Self-rejection paves the landing strip for the rejection of others to arrive and pull up to the gates of our hearts.
Ultimately, I wasn’t ready for a relationship in high school, and this is why. I already struggled with loving myself, so how was I supposed to rely on someone else to show me that feeling? It doesn’t make sense. Do you recall how we, as Godly people, are supposed to love our neighbors as ourselves? How do you love your neighbor when you can’t even seem to love yourself? I bring that up because I ended loving my neighbors as myself, and that spiraled out of control because I was so negative towards myself, and therefore negative towards others.
At my halfway point in college, I decided it was time to get out this rut I was bathing myself in. I decided it was time to have a more positive outlook on life, and in order to do that, I needed to start with myself - I needed to learn how to love myself. I finally realized that I was dependent on other’s love for me and it was time I switch things up. I am not saying that this little revelation happened in a day, a week, or a month. I still battle with wondering if I am good enough to be a teacher. I oftentimes let my grades define me (and they don’t). It’s safe to say that I am a liiiiittle too hard on myself.
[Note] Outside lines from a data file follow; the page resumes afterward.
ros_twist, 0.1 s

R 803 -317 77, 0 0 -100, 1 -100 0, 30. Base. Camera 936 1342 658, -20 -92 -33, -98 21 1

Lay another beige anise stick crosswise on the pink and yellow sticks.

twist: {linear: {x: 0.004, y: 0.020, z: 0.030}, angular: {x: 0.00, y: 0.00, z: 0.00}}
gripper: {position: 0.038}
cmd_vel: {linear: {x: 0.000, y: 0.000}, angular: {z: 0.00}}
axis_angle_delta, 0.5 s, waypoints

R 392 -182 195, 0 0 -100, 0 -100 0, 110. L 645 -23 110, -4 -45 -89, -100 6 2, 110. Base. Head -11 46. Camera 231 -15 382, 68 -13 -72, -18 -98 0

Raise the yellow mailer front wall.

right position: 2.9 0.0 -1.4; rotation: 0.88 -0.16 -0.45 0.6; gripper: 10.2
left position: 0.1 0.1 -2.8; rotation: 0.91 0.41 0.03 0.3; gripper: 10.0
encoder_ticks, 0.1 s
I still catch myself preventing dreams from becoming a reality because of the fear of not being good enough. I have the occasional emotional breakdown where I feel like I am drowning in stuff (last night).
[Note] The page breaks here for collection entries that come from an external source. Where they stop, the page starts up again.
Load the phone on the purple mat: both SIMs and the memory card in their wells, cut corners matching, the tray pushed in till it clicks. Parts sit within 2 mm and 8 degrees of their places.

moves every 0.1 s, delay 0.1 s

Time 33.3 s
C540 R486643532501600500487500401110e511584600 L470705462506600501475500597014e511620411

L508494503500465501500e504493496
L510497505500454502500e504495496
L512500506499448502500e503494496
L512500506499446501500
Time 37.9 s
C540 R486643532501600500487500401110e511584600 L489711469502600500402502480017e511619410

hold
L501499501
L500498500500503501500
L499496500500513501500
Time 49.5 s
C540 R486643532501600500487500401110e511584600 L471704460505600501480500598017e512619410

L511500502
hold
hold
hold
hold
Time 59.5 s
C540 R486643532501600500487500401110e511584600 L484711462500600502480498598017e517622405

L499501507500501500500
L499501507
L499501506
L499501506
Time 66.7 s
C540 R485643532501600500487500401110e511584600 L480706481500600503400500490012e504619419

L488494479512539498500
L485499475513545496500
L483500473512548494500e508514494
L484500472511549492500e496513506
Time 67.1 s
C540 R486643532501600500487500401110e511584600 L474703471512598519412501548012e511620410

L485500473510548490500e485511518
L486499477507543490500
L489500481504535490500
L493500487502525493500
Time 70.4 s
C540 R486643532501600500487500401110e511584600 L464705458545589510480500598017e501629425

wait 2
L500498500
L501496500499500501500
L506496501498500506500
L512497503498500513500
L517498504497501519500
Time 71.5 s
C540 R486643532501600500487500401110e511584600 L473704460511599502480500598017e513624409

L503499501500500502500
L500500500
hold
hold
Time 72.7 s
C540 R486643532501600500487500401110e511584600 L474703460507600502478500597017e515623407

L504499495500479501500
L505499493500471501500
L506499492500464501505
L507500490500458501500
But this is what it comes down to: I understand (and believe) that God made me in His image. He didn’t just photocopy me, He took the time to put me together piece by piece. Who am I to bash His creation? When I finally came to that realization, I decided it was time I SPRINT away from self-rejection and focus on self-love and self-acceptance. In a life full of self-rejection, relationships feel unsafe, opportunities feel even more risky, and life seems uncooperative. This rejection stole the best of who I was and reinforced the worst that came my way. I don’t consider rejection to be a simple emotion we feel. It’s something that is a punch to our core causing us to believe lies about ourselves and others.